I ask primarily because it appears most folks underexpose between 1/2 stop to a stop for any sort of skip bleach/silver retention process (and then light normally?) and I'm concerned that my approach was backwards. I really made it a priority to create minimal contrast and relatively soft light with carefully placed, but small hard accents that never went more than 1/2 stop over key. (I shot everything at 2.8 so I could use both my eyes and my meter most effectively in this regard.) In addition, art direction was carefully planned so tones would work well with the Eterna's soft pallete and the bypass's skewed color "sense."

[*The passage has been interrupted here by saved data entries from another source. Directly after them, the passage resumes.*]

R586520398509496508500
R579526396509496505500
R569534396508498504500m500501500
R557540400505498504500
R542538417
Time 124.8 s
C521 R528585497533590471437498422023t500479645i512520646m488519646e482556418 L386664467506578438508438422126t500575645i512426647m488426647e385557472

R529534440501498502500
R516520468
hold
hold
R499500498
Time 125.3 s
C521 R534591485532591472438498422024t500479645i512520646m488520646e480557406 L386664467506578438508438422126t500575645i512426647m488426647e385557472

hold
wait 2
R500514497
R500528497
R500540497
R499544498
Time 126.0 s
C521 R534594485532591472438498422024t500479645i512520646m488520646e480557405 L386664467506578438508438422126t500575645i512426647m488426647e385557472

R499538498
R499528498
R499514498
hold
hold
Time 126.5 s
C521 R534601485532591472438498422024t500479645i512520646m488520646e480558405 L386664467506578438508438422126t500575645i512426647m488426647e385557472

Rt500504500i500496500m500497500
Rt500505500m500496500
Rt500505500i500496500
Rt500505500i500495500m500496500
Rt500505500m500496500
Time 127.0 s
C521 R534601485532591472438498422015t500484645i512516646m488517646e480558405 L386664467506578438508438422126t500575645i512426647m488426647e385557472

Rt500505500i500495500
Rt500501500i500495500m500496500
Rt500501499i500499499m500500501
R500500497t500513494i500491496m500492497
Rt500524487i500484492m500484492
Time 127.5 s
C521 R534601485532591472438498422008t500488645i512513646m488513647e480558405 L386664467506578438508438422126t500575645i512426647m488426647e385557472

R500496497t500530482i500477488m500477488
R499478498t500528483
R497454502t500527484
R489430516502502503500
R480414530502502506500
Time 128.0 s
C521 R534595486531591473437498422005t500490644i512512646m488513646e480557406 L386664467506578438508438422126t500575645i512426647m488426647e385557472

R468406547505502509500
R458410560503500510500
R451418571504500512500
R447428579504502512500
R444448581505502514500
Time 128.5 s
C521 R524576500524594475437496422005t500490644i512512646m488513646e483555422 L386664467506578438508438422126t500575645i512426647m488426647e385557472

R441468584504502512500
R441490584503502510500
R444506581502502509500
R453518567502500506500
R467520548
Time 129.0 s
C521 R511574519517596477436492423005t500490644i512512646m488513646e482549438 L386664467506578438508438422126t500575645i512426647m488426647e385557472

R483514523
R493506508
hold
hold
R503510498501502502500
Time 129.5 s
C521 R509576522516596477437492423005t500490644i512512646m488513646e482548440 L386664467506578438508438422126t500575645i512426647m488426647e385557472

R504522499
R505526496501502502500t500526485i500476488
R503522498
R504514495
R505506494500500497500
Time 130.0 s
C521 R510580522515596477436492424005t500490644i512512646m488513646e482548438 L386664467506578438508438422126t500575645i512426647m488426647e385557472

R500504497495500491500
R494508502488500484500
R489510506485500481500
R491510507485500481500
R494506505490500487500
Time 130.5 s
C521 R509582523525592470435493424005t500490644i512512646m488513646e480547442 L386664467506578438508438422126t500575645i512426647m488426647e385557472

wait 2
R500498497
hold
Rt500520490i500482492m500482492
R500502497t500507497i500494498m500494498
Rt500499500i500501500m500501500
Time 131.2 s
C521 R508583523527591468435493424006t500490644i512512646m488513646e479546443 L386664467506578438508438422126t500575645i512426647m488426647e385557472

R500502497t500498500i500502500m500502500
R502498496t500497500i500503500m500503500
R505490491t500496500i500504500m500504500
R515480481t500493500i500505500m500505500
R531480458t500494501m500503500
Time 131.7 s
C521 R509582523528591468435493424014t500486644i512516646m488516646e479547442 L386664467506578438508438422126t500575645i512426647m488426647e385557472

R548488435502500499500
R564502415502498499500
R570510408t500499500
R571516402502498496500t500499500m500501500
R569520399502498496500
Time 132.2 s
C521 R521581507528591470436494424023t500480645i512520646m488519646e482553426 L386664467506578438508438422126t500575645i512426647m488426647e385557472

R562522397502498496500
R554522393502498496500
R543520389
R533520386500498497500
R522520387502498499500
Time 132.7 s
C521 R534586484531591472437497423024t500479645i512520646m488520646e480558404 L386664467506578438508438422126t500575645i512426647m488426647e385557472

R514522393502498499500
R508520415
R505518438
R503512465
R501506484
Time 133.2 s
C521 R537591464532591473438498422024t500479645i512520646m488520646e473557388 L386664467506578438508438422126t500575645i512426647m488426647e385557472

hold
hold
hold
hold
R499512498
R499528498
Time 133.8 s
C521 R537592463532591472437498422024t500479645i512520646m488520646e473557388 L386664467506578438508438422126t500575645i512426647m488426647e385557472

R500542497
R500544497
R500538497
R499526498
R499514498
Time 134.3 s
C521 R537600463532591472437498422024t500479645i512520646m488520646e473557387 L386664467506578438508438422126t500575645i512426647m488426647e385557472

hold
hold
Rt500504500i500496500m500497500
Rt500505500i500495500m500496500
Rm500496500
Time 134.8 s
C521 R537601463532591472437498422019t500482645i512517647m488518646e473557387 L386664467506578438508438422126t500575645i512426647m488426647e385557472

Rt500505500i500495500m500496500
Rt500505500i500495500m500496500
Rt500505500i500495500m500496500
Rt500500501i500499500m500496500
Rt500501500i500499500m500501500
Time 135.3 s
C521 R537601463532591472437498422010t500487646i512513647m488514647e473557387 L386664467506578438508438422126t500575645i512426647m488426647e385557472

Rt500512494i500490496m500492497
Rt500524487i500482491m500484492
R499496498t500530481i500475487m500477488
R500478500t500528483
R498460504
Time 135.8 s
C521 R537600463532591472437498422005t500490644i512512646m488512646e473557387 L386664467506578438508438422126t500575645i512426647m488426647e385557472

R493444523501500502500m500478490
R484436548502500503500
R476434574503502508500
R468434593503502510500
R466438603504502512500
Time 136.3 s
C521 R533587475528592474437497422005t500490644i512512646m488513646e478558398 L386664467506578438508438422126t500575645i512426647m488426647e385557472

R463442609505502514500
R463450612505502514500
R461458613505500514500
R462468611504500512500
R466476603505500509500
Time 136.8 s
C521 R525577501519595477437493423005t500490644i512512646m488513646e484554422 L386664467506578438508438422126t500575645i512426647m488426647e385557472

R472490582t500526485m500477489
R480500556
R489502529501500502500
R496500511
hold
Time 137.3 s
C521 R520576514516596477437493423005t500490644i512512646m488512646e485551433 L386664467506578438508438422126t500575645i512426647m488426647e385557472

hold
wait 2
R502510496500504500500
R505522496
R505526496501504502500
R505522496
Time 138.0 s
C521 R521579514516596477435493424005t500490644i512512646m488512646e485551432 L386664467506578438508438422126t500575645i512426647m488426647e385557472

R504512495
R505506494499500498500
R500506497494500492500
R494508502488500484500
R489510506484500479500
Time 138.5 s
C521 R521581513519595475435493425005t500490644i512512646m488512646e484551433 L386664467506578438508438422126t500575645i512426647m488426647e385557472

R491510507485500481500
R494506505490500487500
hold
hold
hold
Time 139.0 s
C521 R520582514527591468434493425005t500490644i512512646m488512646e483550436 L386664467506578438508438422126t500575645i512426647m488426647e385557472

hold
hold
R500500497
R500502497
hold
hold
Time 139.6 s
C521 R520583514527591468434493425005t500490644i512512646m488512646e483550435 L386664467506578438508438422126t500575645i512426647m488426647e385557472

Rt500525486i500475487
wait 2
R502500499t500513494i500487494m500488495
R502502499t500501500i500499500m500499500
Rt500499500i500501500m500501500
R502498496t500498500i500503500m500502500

Of course I had strongly advised a test early in pre-production, and then warned the director that we MUST test as the shoot approached, but the time/money for the test never surfaced. I will confess that the script is a nasty piece (all night interiors, too) that lends itself to a harsh look, and that the director seemed pleased when I said "things might get ugly." (Jarhead's desert exteriors were cited as an extreme example of where highlights can go with a skip bleach.)

And I had also advised the director that we find a lab that offered either a scalable bypass or some other silver retention process that wasn't as radical as a full bypass, but the director/producer stuck with DuArt in NYC, which only offers the full bypass. And because we're finishing on video--dailies are going to telecine with only a slight possiblity of blow-up to 35mm pending budget and other factors--I couldn't advise a bleach bypass on an IP or IN.

I suppose I can take some solace in the fact that if the dailies come back terribly overexposed, the process (though somewhat costly) is reversible. But then I'd have a flat neg and some relatively dull lighting to contend with. Wish I'd had that test (or consulted this forum first)...sigh.